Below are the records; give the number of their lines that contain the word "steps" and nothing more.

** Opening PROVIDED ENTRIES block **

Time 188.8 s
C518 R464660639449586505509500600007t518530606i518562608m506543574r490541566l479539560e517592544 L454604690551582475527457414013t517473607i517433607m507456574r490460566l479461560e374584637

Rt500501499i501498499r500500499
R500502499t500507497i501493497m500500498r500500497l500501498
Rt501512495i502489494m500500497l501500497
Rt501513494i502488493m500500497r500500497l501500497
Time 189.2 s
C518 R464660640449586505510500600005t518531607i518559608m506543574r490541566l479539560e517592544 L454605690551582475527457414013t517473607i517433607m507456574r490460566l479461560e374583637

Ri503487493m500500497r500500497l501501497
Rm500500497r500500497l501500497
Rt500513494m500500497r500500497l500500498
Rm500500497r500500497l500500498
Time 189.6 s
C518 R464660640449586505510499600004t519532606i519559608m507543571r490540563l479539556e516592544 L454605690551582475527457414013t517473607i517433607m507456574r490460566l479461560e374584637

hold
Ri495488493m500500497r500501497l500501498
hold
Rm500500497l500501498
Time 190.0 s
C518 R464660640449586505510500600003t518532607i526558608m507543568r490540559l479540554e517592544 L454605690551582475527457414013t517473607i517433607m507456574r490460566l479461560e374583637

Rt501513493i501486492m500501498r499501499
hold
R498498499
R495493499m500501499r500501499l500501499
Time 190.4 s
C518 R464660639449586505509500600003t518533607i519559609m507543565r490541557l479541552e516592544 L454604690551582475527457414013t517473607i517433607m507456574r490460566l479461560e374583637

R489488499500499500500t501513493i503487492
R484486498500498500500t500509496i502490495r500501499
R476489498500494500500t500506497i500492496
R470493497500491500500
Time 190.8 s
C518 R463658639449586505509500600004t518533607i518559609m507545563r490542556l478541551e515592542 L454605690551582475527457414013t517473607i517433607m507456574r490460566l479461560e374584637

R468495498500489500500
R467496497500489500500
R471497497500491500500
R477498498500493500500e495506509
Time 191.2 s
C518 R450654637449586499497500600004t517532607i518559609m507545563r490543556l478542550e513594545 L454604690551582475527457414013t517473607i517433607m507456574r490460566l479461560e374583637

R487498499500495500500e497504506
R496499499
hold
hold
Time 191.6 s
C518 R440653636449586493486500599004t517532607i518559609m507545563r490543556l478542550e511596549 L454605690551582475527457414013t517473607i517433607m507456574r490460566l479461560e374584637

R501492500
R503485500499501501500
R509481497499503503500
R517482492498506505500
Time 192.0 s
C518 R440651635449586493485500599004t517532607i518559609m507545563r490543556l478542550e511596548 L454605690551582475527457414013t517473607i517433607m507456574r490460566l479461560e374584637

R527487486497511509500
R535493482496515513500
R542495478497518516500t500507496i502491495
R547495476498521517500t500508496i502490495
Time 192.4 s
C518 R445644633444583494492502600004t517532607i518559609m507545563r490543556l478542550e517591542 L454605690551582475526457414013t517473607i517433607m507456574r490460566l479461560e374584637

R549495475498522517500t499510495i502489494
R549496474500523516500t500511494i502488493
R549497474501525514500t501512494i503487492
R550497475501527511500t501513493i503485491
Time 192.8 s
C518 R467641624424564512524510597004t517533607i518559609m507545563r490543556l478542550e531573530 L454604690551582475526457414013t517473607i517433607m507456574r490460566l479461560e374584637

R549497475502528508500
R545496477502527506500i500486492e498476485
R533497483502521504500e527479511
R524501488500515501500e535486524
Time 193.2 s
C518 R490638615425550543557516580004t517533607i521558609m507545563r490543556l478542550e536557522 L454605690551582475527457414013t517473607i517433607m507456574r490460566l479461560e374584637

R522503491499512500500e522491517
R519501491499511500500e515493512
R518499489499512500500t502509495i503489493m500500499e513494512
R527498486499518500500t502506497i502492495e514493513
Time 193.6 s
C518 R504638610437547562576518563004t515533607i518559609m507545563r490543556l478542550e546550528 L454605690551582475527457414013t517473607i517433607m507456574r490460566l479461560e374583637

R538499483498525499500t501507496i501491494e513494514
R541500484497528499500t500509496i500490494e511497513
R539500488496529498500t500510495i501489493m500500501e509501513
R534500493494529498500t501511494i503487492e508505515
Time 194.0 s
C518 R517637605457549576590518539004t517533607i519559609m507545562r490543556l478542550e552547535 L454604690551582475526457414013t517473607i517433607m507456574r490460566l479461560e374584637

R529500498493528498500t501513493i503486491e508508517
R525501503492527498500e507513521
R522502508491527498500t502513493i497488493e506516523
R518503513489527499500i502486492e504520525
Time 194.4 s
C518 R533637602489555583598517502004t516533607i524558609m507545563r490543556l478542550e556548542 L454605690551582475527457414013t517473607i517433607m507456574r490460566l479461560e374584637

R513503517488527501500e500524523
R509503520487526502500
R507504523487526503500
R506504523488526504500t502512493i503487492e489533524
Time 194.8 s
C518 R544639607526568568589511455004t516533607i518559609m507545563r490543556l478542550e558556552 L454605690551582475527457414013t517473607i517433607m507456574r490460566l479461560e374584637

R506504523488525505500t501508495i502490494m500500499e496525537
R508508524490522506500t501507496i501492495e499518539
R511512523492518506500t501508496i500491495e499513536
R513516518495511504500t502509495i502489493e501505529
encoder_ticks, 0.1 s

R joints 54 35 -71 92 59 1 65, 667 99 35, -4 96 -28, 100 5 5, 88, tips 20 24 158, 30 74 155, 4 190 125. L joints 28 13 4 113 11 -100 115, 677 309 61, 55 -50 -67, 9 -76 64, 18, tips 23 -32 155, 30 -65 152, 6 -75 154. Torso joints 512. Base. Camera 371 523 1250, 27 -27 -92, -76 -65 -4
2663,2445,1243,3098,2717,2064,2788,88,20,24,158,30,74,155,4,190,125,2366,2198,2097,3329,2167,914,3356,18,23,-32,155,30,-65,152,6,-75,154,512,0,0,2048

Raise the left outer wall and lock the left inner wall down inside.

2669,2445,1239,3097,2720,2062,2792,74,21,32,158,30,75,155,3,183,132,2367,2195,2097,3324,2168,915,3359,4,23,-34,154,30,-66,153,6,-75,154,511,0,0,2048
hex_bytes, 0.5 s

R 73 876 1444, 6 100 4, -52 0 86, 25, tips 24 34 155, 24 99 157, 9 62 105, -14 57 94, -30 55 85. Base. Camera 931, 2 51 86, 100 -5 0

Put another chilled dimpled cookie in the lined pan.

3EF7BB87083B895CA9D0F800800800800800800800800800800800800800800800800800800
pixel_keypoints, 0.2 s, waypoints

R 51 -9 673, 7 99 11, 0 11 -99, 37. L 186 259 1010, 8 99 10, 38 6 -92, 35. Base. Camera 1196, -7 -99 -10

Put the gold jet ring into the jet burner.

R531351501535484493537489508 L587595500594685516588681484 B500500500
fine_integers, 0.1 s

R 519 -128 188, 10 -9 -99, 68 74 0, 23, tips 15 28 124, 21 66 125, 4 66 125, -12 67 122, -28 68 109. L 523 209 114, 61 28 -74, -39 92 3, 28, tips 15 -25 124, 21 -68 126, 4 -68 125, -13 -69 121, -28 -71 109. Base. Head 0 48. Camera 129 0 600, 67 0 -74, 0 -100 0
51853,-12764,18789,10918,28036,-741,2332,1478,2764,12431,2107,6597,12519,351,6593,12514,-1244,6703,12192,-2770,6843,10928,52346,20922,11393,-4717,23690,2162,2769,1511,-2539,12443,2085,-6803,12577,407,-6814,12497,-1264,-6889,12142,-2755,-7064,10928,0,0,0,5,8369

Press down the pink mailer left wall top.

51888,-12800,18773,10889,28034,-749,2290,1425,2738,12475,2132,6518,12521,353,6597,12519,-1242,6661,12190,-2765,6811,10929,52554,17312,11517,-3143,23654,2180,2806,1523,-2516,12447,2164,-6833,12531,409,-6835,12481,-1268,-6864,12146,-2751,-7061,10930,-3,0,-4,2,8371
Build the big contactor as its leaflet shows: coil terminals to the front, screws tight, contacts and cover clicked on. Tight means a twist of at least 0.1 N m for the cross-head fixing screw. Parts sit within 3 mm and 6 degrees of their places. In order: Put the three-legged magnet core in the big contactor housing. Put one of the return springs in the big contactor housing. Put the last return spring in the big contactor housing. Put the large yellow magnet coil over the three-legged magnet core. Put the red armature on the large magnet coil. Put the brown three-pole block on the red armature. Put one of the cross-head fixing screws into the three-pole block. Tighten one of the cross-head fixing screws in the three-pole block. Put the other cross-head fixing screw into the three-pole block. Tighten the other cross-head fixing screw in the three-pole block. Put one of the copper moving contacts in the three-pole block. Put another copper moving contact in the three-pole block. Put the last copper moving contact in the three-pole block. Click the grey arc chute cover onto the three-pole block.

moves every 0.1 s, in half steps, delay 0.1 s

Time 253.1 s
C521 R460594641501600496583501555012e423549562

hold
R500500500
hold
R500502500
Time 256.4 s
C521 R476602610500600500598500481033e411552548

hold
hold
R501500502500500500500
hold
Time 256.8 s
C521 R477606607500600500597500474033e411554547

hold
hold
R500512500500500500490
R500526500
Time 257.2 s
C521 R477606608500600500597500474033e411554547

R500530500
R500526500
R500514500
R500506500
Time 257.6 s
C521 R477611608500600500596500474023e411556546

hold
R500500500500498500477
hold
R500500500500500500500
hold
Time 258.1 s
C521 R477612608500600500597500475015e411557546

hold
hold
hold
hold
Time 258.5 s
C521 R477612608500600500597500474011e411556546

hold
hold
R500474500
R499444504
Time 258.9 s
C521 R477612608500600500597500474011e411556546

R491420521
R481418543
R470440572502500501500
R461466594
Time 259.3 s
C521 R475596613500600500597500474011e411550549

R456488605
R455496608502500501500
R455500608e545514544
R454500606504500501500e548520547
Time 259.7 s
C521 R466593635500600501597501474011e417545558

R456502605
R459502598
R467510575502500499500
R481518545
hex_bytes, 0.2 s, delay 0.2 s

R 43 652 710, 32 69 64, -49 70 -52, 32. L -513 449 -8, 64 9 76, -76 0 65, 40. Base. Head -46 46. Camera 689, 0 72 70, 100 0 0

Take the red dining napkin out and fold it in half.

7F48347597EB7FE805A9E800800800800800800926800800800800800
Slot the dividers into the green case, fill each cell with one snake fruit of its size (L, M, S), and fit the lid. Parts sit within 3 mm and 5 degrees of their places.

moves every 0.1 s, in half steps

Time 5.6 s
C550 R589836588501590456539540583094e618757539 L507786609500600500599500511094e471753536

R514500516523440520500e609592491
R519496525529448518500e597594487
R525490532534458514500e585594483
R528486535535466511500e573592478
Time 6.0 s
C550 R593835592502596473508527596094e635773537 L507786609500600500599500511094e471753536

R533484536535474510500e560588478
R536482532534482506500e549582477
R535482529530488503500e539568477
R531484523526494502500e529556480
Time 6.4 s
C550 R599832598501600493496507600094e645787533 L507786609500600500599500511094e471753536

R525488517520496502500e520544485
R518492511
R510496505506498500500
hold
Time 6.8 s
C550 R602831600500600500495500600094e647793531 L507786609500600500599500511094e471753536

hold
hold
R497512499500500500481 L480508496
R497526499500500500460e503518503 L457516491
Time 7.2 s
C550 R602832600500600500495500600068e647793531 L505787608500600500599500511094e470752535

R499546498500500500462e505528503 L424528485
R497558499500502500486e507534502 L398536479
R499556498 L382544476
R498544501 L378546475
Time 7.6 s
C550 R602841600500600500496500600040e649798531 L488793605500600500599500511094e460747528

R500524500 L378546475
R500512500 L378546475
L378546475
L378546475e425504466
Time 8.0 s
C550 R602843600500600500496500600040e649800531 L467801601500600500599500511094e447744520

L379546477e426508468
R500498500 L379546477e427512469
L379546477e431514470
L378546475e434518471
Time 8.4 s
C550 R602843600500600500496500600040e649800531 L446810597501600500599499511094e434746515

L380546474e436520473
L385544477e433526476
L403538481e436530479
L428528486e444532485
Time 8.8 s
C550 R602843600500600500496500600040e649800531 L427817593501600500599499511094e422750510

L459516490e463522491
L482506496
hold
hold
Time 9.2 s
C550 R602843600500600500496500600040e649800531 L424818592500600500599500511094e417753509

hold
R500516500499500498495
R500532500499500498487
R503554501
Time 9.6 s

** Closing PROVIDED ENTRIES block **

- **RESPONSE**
2